If the helpful staff knew I was not one of them (aka a fan) they did not let on other than the sideways and confused glances as a result of my comments. I read the books and went to the movies under the cover of darkness, never admitting to anyone I was going to the theater to see them. So I guess I missed the whole thing being a thing. But Forks has not – which is good – because it only has one stoplight and not a lot else going for it.
After perusing the local gift shop and purchasing a selection of Olympic Peninsula themed postcards for my upcoming August Poetry Postcard month participation we got back on to the 101, turned the corner and started heading East towards home.
But before the final stretch from Port Angeles to the Kingston Ferry we made a stop at Lake Crescent, and Lake Crescent Lodge – the final Lodge in our WPA built lodge tour and the parks created by FDR's new deal. I've always wanted to stay at Lake Crescent but it is one of those places that you cannot just simply book when you realize you have a weekend free – because people have thought ahead and are staying there way before you even dreamed of attempting to book a tiny cabin on the lake on a random Friday.
Lake Crescent water is really turquoise. If we were able to take a boat tour we would have been able to see that you can see the bottom clearly in many places – instead we chose to stay for dinner. I was getting close to very hungry as our convenience store breakfasts had worn off.
We also lucked out and got one of the best spots in the entire dining room with a direct view of the lake.

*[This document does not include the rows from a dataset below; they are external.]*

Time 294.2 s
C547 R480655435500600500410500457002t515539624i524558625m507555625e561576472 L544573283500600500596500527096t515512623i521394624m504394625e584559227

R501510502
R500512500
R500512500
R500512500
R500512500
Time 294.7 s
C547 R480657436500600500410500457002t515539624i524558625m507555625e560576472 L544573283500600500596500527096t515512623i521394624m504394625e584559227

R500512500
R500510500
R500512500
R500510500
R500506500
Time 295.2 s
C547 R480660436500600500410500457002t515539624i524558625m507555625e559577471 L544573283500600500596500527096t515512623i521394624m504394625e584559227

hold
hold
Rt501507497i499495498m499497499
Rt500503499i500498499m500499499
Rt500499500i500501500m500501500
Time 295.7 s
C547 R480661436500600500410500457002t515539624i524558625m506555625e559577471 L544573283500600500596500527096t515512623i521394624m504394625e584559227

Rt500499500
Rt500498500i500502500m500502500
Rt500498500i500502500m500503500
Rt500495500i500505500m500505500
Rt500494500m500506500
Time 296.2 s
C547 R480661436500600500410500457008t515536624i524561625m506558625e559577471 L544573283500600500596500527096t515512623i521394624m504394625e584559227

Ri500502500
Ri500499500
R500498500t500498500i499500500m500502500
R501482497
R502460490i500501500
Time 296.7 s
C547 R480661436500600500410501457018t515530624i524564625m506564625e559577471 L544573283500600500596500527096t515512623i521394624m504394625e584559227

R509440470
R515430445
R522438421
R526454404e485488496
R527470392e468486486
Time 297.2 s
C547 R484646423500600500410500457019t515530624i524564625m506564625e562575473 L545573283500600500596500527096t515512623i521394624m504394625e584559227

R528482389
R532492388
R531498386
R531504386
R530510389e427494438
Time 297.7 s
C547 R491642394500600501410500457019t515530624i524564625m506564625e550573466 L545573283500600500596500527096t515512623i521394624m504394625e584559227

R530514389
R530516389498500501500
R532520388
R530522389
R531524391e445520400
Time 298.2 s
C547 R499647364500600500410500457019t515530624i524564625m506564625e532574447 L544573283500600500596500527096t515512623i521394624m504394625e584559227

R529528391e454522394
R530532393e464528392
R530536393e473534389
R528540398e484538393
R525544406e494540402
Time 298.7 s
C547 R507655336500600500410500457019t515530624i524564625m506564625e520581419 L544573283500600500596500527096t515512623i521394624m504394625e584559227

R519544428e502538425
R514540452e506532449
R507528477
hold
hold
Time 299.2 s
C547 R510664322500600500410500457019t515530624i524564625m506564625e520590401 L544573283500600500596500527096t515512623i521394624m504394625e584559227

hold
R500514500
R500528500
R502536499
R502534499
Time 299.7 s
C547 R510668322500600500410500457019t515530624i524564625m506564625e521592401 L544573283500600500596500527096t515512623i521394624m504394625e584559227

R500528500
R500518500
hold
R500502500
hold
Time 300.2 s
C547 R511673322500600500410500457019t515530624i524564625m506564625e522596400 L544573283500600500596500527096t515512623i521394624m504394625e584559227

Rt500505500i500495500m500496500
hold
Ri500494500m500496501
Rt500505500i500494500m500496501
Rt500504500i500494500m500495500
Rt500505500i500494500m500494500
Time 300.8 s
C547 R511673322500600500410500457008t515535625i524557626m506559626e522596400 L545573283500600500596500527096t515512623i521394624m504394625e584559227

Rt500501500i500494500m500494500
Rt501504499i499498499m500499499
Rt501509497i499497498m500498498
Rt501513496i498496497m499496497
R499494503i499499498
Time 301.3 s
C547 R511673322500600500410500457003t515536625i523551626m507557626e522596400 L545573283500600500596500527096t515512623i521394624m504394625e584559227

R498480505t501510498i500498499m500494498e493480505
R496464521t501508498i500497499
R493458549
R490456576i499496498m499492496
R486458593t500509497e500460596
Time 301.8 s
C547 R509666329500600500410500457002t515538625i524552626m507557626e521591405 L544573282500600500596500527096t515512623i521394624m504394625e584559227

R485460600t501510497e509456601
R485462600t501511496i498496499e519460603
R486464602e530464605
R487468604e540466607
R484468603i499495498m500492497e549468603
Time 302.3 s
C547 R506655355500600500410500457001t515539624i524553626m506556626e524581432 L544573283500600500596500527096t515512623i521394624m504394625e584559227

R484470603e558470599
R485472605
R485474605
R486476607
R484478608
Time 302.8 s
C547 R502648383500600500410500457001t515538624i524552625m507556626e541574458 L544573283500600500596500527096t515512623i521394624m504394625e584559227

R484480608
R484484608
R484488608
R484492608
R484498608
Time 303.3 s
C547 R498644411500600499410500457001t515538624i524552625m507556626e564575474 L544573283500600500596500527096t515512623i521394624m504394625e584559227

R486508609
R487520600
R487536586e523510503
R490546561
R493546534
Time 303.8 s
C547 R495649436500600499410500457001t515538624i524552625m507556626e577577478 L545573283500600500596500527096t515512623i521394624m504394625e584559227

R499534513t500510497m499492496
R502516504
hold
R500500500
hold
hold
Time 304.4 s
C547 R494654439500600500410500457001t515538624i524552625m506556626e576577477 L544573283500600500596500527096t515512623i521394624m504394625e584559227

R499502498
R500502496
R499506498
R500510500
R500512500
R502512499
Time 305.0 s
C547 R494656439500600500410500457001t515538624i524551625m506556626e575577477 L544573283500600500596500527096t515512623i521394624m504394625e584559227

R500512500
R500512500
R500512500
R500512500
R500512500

So we had to go all in for dinner.
House salad with lavender vinaigrette and the best watermelon radishes and heirloom tomatoes that can be carted onto the peninsula.
Fresh halibut and
dungeness crab aglio olio with a view of Lake Crescent behind it. The crab dish was as good as it looks and more. It was a perfect balance of subtle crab, delightful garlic, light lemon zest and parmesan cheese goodness. The halibut was so fresh you could still taste the pacific ocean on it.
It was a great dinner, with a great view, making a lovely end to our peninsula adventure. Now all that was left was the final drive to the ferry past Port Angeles and many unnamed turn offs. I was home by 10:30pm.
Dandelion the dragon approved this blog post.